The new owners themselves worried a little, as they felt the advancing lures of property, heavy and light. As they would leave it, at a sundown, the mate often shook his head over it, looking back. “That woman’s no housekeeper,” he might say, as he had said that first evening, or something like. Jim, blinking equally in the golden outpour which hid somewhere behind it his watery birthplace, always summed it up his way, never varying. “Well,” he always said, as he too had that first evening. “Well, that lets out Sand Spring.”

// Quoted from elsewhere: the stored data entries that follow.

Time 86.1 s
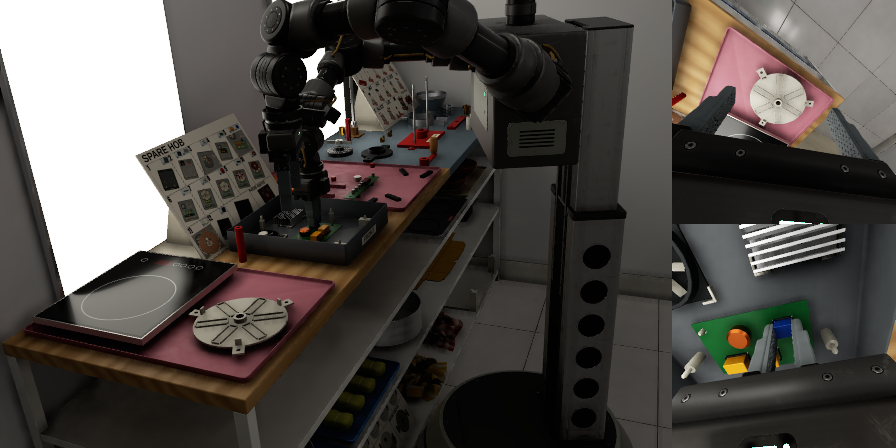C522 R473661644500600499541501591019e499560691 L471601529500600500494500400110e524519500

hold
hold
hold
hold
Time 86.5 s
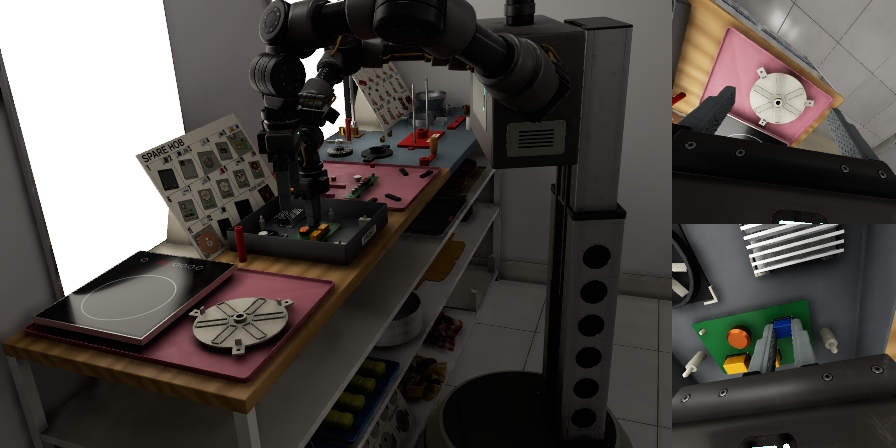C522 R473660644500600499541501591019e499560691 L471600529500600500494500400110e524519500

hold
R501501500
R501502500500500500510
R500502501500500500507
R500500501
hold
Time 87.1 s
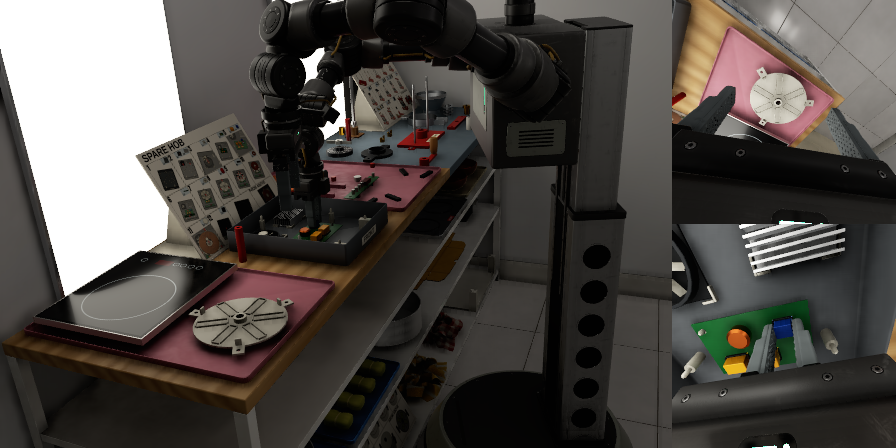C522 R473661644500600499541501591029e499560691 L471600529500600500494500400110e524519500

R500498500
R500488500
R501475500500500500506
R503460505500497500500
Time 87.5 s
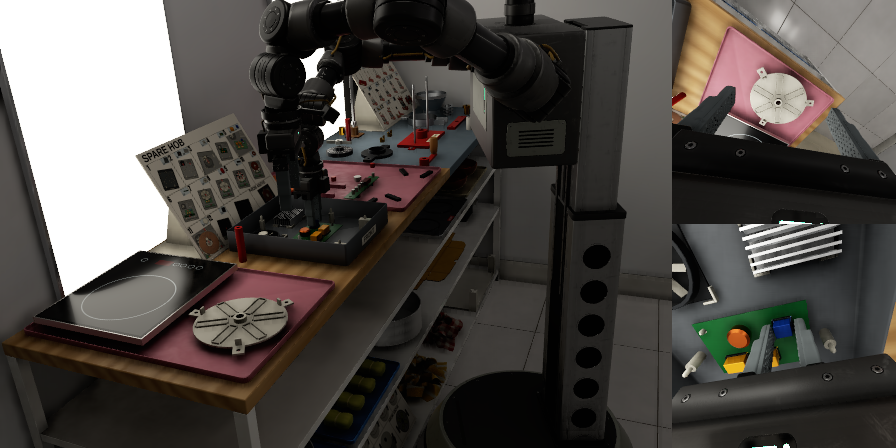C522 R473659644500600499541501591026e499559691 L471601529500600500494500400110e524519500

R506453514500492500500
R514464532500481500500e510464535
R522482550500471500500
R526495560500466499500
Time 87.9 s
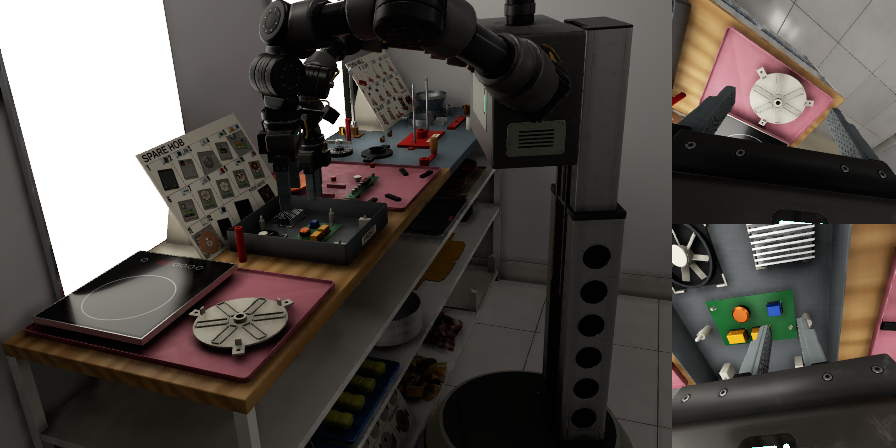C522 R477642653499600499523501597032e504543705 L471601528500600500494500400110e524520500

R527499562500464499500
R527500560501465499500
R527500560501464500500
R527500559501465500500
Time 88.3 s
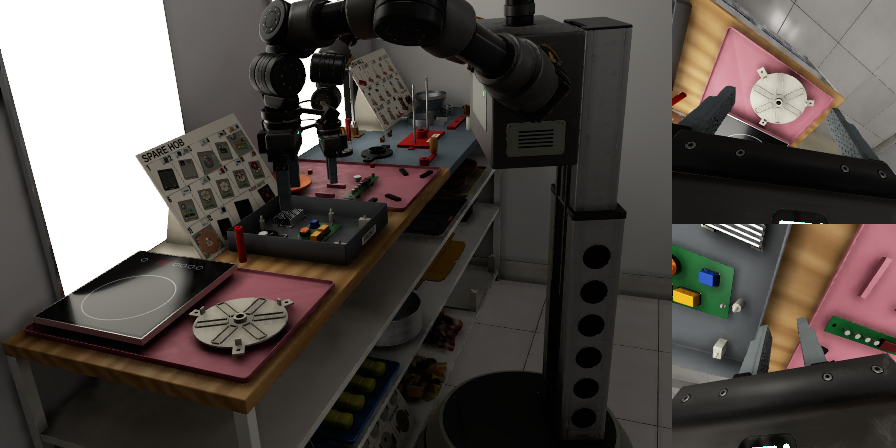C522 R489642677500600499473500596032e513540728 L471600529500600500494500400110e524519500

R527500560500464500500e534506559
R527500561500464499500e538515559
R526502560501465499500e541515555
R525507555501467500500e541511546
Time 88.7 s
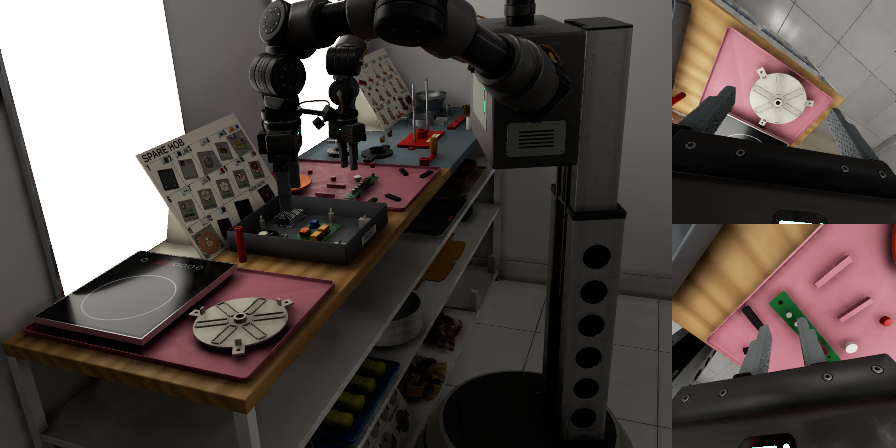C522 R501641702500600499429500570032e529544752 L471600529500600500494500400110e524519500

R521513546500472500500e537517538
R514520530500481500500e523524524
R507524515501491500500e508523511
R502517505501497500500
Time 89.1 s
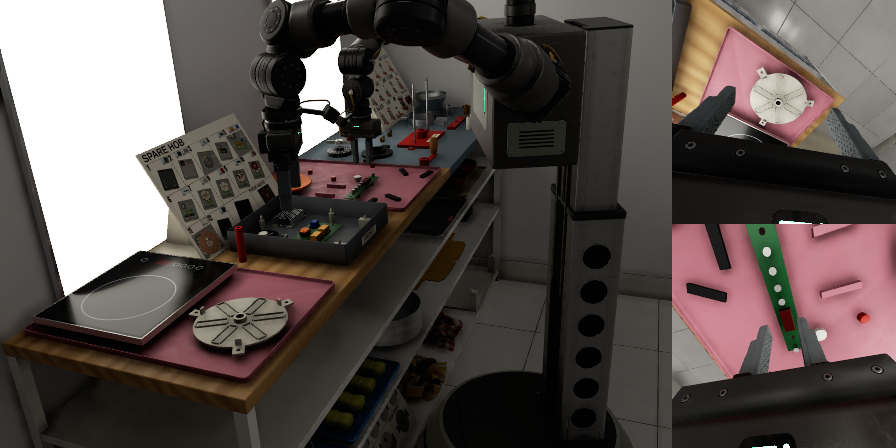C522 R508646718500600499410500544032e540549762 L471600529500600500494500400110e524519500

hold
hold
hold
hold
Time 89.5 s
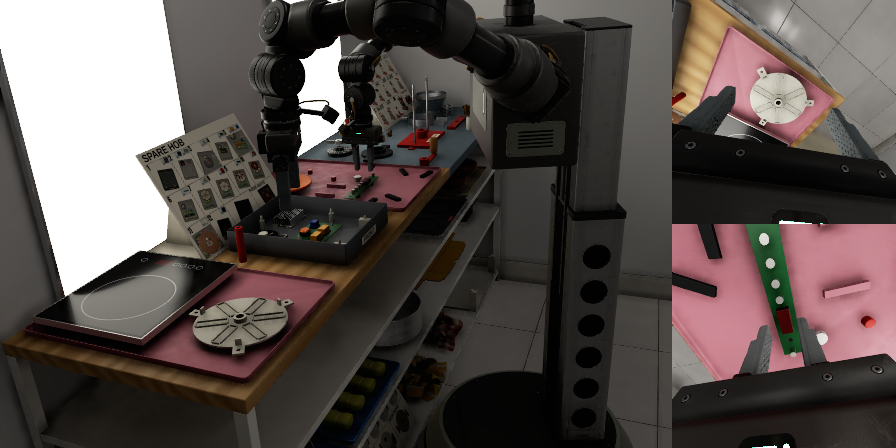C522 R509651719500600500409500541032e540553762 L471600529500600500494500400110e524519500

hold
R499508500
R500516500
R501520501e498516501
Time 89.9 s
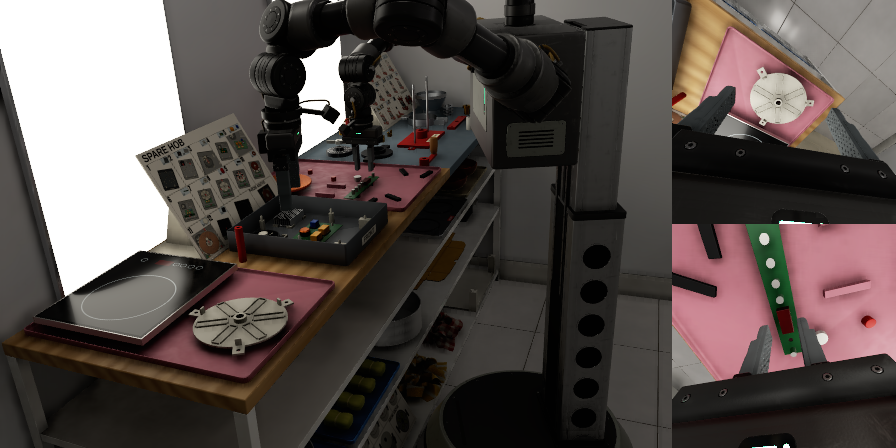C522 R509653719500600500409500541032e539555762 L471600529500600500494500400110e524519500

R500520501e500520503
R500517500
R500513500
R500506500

During those months also, the trips to Oriskany—as they had taken to calling these, though they never went near the namesake town itself—seemed to take the place of other close relationships, or rather, to free them for still another kind. The mate, though still traveling regularly on his job, no longer found new land-and-home treasures, or was dulled or sated to them, now that he was owned. He found himself thinking of women again, or at least of kindly waitresses along the way, many of whom were extra kind in this magnolia weather, and it was no trouble at all to persuade Jim to ankle along with him in that sort of teamwork. The two of them found that the States were no different from Europe in these matters, only, in a queer way, more cynical. And don’t be surprised that these matters are mentioned here. For, just because we seem to be constructing an idyll here—and maybe we are—doesn’t mean that a man doesn’t remember the more humdrum pleasures of such a time, as well. What is an idyll, but that part of a man’s life which he will remember with clarity for all of it, so that all his years his tongue can go on touching it, as on a live nerve?

As for the Pardees, these other matters, that is, other women, even helped Jim remember them, whereas along the line of the sisters’ usual destiny they might have been forgotten—though how so-called low women often help out the high ladies might not be appreciated by either side. But so it was—and so it sometimes occurred that he went to the Pardees for a pretended fourth time—the whole route there: two miles to the town, one and a half through it, and four round by the lake: all of it—but only in his mind. Meanwhile, in Sand Spring itself, people now and then tried to josh him about the sisters as the two veterans had; a love affair in such a place is often half audience. But as summer came on, it happened as might be expected; people forgot. Jim, on the other hand, though he didn’t get out there, found himself mentioning them now and again; clearly he thought of the sisters as staying the way they always were, suspended, if not actually waiting. And if this had no direct value to the sisters themselves, nevertheless, somewhere along the stations of life they had gone up a bit. In one way or another, for somebody, they had not passed out of mind.